J The world became her adversary. Her blind and blinding beauty brought out the worst in everyone around her and made it impossible for her to find love. All she met – even from her parents – was jealousy, suspicion and fear. She began to detest her over-the-top womanliness. She thought of herself as a grotesque creature who drove everybody away, a ravishing half-blind Amazon to whom nobody could bear to get close. She became convinced that no one, not even an infant, was capable of goodness towards her, that nobody would ever sympathize.
Whoever this god is, who gave me this ridiculous body and face, then snatched away my eyesight, deserves to be impaled on a cross or drowned by the flood. A woman hated for her beauty, yet unable to defend herself against the world. Blind like Helen Keller. Brilliant like Sappho. Voluptous as Juno. No revenge, no ill temper, no immorality is enough to make up for this injustice, this burden of unseeing womanly exceptionality.

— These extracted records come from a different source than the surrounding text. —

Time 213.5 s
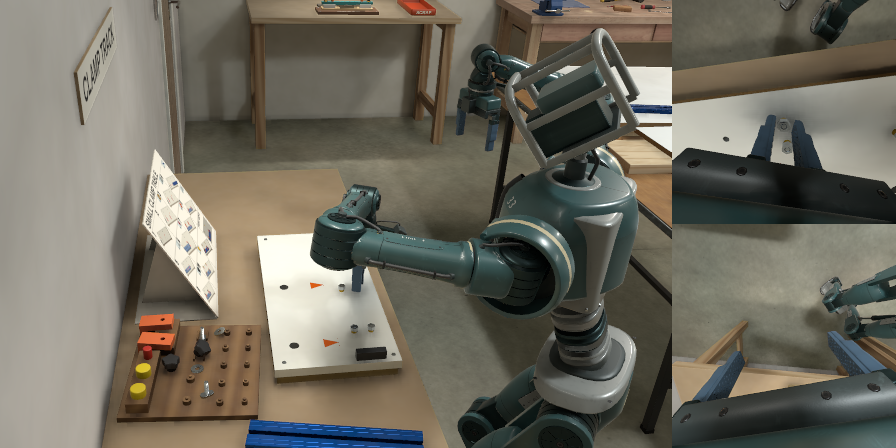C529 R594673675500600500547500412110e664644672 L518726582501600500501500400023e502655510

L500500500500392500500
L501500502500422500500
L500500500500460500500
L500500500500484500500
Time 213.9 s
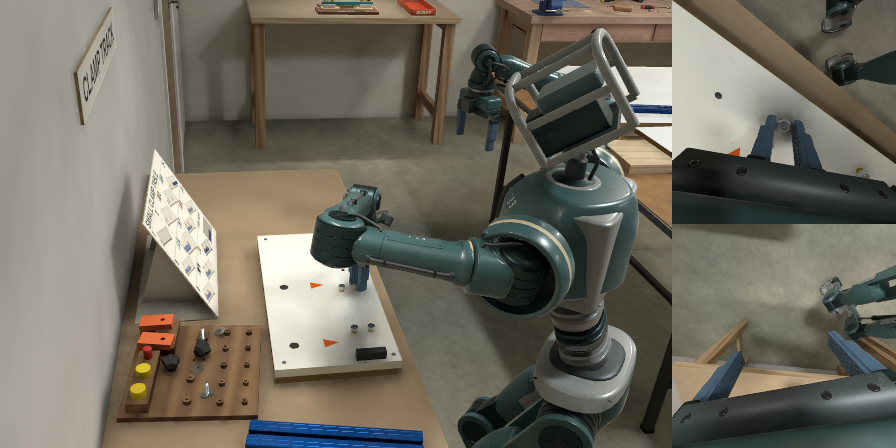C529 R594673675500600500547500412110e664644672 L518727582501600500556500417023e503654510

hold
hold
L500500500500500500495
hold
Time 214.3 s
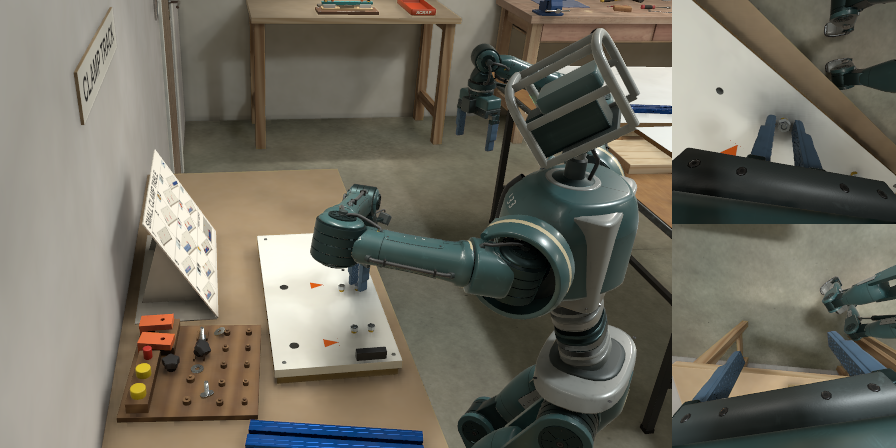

She read and wrote furiously, with half-a-dozen reading lights turned on the books, and became an intellectual and a patriot with no-nonsense views. The country as an abstract entity was the focus of her love, not the people who made it up. She wanted to work for India, to give her life for India, not because of the Indians she knew but because she sensed comfort in the idea of a presence greater than all the pettiness she felt surrounded by.

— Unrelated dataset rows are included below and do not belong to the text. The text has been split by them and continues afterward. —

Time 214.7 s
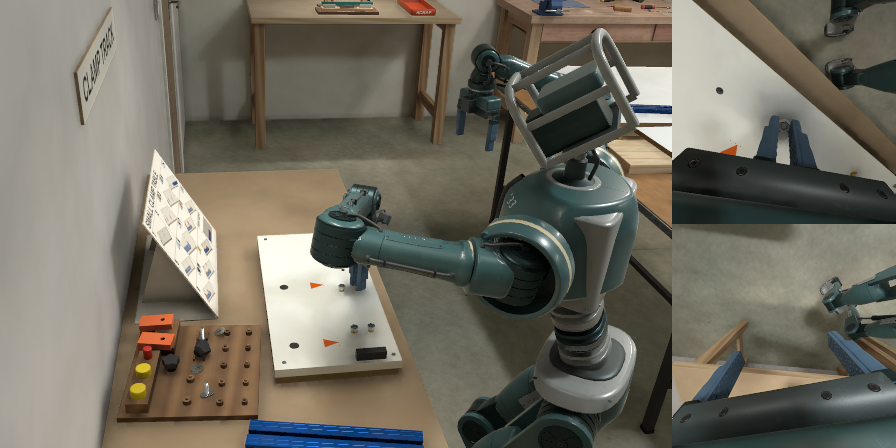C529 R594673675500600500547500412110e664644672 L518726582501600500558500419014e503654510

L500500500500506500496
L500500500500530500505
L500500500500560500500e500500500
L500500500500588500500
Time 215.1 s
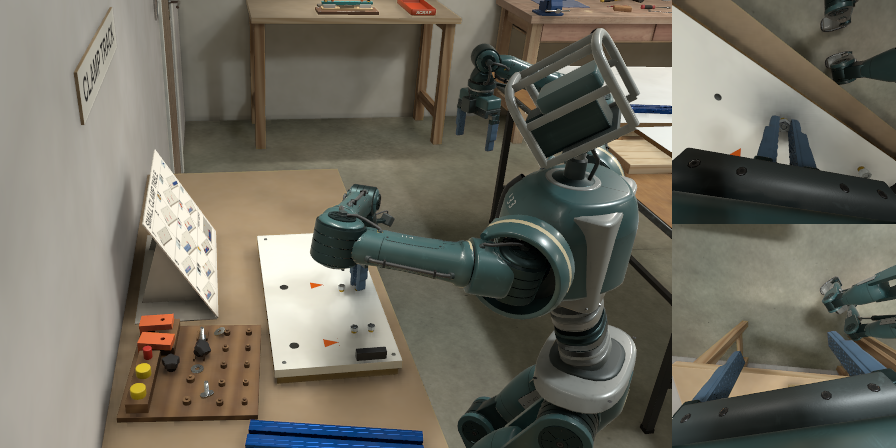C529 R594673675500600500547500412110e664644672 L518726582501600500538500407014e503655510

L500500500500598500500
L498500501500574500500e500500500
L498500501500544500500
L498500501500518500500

She turned to her nation-state for ideals and protection. She disagreed with Gandhi’s romantic notion of India’s ideal villages. Villages must be transformed, not worshipped. She wanted progress, cities, industrialization, modern hospitals, modern roads, and modern education. She fought against the return-to-antiquity line and the return-to-tradition argument. Whose tradition? she raged. Tradition that burns widows and forces the poor to clean the shit of the rich? Onward, she roared, onward in a great forward movement. She had no time for god or flabby spirituality or silly prayers and ritual, threads and powders, what she called the weeds and grains of cowardice. She took her civil service exam and vowed to work towards the social good, towards forgetting the black bars that leapt at her every morning when she opened her eyes, towards creating a larger world for herself where the black bars were irrelevancies. She would toil, offer her services to the community. Once the school or the hospital was built, they would forget to mistrust her.

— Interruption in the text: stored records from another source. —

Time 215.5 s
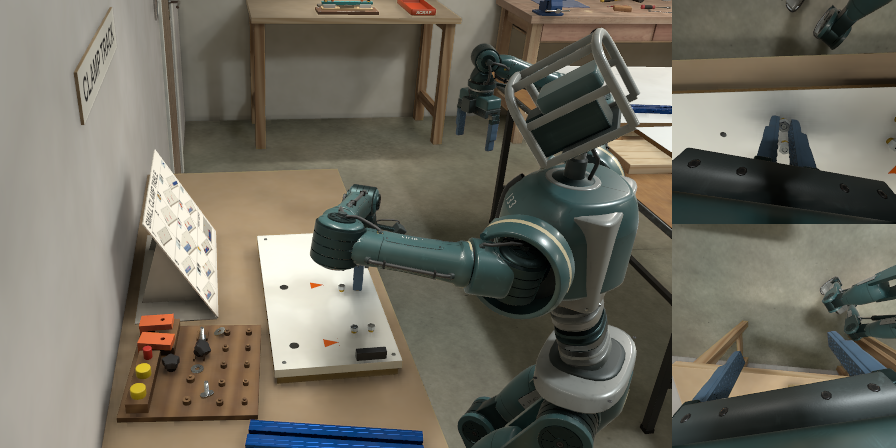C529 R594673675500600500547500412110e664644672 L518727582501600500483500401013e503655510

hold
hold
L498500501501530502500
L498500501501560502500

Ashish Kumar’s loathing of Indi was encased in love and fatherly pride. She looked like a whore but thought like a statesman. She was going to be totally blind one day but already she had read far more than he had. She was a prostitute-scholar with the waist and bosom of a dancing girl, yet sailed through difficult exams with frightening ease. She painted her lips red and coloured her eyelids blue but her mind turned over with critiques of Gandhi and Nehru’s Five-Year Plans. She was a mythic figure. She was good. She was wicked. She was the personification of moral purpose without fuss or sentimentality. She was a daughter who would be far greater than her father, he predicted silently to himself, and unconsciously, in a far corner of his brain of which he was quite unaware, Ashish Kumar began to plot her destruction. He became subconsciously aware – rather like Neanderthal man may have become aware of lurking danger in the forest but found no words to articulate it – that Indi’s shadow threatened not only his survival as a human being but also his survival as a species.